Bu akşam kafeden çıkarken teyzem aradı. Anneme ablamdan bir kargo gelmiş. Ablamın bir buçuk senedir evli olduğu kocasıyla ne kadar mutlu olduklarını gösteren birkaç fotoğraf ile yine ablamın çeyizine koyduğumuz, on altı yaşındayken benim ördüğüm dantelleri göndermiş. Teyzemin dediğine göre dantelleri daha önce göndermek veya çöpe atmak istemiş ama çeyizini kayınvalidesinin yanında açtığında, kayınvalidesinin çok beğendiğini görünce bu isteklerinden vazgeçmek zorunda kalmış. Sonraki ziyaretlerinde de bu danteller sorulduğu için bir süre salondaki büfeyi süslemek zorunda kalmış benim dantellerim. En sonunda ablam bir hezeyan anında o orospunun hiçbir şeyini etrafımda istemiyorum diyerek büfeyi içindekileri devirip kırmak pahasına dantellerden temizlemiş. Nihayetinde de danteller onları ördüğüm ana evine geri dönmüş. Neden bilmem ama annemin onları kolalayıp etraftaki sehpalara serdiğini duyunca çok mutlu oldum. Belki ben ana evine geri dönemiyorum ama bir parçam orada.

Ablam o efsunlu konuyu açıp aileyi büyük bir yıkıma sürüklediğimi savunduğu o akşamdan beri (ameliyat kararımı) hayatımızda olmamak için büyük çaba gösterdi. Kocası benim durumumun asla hoş karşılanmayacağı bir ideolojiye sahip olan bir partinin önemli bir kolunda görev almaktaydı. Nitekim bu adam ablama görücü geldiğinde onun bir erkek ya da kız kardeşe sahip olduğunu söylemediğini öğrendik. O sırada memlekette, ailemin yanındaydım. Babam vefat ettiğinden eve girebilmem için vize çıkmıştı bana adeta. Annem bu duruma içerlediği halde ablamın bekası için sesini çıkarmaması gerektiğine karar vermişti. Görücü gelen aile sayesinde ablam bu taşra çöplüğünden! kurtulup refaha kavuşacaktı zira. Nitekim bütün gece ana evinde, doğduğum evde bir hayalet gibi dolaştım. Ablam beni yardıma gelen komşu kızı olarak tanıtmıştı müstakbel ailesine. O gece ben ablamı bir daha geri kazanamayacağıma emin bir şekilde kaybettim.

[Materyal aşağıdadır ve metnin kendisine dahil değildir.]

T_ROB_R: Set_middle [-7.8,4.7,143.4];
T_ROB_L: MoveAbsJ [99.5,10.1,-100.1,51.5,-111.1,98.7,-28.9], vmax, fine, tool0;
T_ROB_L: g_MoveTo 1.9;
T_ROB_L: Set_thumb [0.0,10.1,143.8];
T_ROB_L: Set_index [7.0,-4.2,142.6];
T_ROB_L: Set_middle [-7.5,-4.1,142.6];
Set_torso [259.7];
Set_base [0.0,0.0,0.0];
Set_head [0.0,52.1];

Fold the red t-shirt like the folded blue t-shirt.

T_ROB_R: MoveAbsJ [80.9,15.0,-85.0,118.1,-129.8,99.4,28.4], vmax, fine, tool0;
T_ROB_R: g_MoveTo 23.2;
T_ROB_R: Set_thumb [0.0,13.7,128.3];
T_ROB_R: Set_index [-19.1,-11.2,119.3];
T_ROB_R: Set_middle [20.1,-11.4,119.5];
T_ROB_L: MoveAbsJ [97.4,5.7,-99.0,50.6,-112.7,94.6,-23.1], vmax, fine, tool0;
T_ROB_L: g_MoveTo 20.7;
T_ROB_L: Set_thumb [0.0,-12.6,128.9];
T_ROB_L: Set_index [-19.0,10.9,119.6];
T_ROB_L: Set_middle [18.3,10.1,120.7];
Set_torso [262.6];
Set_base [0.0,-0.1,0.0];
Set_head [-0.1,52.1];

Danteller anneme geri geldiğinde sapsarı imiş. Ablamın beni her zaman gördüğü gibi lekeliymişler. Mamafih, ben ablamla bir kez daha karşılaşmak zorunda kalsam o lekelerin dantellerin uzun süre saklanmasından dolayı olduğunu, gün ışığına çıktıklarında her ipliğinin temizleneceğine emin olduğumu söylemek isterdim. Gizli kalan her şey bir güve gibi içimizi çürütür, sonunda ise hem kendine hem etrafındakilere mikrop saçan bir nesne haline gelirsin. Ben zehirlenmek istemedim be abla, ayan beyan ortaya çıkıp bembeyaz kalmak istedim.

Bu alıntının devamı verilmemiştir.